At the AI Seoul Summit, countries discussed the importance of supporting AI innovation and inclusivity. The delegates recognised the transformative benefits of AI for the public sector, and committed to supporting an environment which nurtures easy access to AI-related resources for SMEs, start-ups, and academia. They also welcomed the potential of AI to provide “significant advances” to the world’s challenges. Bhatti provided the examples of climate change, global health, and food and energy security.
Whilst the AI Seoul Summit was “an important step forward”, he reminded the House that “we are only just getting started” as the “rapid pace of AI development leaves us no time to rest on our laurels”.
The UK is read to work with France for the next summit to continue “the legacy that we began in Bletchley Park, and continued in Seoul”. Bhatti concluded, quoting the Secretary of State in Seoul: “it is our responsibility to ensure that human wisdom keeps pace with human knowledge”.

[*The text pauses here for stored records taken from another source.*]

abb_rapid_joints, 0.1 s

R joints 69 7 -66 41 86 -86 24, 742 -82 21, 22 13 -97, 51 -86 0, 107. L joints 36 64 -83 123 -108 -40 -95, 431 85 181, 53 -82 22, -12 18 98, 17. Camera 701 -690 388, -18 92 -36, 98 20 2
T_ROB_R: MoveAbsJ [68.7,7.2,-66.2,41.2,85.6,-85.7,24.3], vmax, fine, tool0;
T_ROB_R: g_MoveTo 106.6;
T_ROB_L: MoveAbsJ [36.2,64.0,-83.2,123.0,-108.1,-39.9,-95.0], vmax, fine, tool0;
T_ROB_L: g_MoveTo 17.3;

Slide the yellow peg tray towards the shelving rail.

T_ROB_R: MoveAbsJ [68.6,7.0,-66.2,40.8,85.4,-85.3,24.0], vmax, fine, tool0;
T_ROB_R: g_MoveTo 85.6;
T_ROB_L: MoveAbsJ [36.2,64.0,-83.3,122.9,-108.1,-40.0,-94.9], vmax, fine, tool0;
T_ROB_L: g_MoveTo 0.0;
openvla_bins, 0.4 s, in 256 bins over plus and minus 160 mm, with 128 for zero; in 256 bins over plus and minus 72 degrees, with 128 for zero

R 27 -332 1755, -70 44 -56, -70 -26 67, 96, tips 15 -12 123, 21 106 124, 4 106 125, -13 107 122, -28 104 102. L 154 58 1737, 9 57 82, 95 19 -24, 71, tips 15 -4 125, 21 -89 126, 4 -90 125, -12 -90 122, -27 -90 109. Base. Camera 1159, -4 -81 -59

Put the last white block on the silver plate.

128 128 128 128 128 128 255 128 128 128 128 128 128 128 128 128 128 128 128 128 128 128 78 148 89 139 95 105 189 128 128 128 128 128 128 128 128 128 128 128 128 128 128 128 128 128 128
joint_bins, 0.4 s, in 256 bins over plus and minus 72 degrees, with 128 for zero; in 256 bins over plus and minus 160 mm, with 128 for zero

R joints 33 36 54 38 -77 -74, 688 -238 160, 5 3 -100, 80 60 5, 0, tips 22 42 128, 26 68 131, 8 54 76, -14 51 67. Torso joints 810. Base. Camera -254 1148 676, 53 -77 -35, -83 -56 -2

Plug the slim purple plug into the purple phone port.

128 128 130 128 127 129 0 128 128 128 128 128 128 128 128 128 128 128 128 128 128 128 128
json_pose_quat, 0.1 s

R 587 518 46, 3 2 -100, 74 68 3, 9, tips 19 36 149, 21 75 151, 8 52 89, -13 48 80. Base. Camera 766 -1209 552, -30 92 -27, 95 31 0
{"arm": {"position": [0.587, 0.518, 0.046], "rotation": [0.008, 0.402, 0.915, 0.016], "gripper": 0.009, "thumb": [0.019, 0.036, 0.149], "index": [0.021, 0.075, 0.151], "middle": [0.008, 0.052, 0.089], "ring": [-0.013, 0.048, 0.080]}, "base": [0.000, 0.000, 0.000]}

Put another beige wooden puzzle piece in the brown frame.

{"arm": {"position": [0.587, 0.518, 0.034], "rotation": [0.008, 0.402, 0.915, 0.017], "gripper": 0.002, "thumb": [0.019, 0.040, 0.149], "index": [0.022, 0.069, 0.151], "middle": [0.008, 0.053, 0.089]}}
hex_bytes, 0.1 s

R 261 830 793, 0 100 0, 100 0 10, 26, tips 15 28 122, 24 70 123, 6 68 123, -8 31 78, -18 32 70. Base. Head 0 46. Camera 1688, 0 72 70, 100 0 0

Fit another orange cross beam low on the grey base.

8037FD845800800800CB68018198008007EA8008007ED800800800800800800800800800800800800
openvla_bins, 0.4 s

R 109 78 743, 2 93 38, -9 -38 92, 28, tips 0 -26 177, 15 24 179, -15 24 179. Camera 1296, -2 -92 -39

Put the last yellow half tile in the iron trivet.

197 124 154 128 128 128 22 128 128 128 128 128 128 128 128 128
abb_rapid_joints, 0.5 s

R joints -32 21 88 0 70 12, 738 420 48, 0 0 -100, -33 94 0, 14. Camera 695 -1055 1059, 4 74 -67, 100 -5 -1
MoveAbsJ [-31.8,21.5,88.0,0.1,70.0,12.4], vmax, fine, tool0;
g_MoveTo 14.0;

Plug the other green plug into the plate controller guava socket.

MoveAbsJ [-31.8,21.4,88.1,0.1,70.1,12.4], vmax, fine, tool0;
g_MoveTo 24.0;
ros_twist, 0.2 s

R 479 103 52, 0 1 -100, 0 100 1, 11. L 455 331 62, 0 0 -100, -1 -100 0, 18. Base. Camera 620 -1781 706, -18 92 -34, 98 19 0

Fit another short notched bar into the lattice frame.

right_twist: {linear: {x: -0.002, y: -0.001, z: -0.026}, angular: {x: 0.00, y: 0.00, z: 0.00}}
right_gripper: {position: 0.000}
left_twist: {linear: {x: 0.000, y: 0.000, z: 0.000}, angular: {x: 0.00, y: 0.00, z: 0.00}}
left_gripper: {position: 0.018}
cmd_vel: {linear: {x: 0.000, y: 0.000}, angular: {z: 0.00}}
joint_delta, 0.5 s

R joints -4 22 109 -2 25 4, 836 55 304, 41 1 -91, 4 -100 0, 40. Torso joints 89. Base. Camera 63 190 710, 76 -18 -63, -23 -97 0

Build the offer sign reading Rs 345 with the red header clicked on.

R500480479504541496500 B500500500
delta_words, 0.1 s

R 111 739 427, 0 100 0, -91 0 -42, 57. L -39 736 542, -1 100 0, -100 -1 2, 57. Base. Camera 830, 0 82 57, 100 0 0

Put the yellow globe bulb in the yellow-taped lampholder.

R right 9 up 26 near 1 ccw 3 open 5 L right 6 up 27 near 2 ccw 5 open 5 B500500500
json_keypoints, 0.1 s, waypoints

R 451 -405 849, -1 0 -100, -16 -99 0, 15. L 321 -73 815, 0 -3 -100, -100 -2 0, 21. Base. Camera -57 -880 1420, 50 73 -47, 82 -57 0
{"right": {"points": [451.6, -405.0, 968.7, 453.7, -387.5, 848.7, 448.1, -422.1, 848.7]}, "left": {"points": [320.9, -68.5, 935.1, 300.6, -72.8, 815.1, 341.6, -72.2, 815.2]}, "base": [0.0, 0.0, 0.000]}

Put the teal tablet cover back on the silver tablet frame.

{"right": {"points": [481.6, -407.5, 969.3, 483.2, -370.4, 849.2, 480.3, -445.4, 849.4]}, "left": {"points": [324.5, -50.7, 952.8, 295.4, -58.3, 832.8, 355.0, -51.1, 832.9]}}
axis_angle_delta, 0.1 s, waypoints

A matter of hours after Bhatti delivered his statement, the General Election was called, stalling policy progress until after the July election. The Artificial Intelligence (Regulation) Bill did not pass in the wash up period, meaning stakeholders will be focused on the next King’s Speech, scheduled for 17 July, to see if the next Government make any headline commitments to advancing AI governance.
It feels apt to conclude this blog post, with the words of the outoing Chair of the Science, Innovation and Technology Committee, Greg Clark, from the publication of the Committee’s report on AI governance:
“The current Government has been active and forward-looking on AI and has amassed a talented group of expert advisers in Whitehall. Important challenges await the next administration … to attain the transformational benefits of AI while safeguarding hard-won public protections.”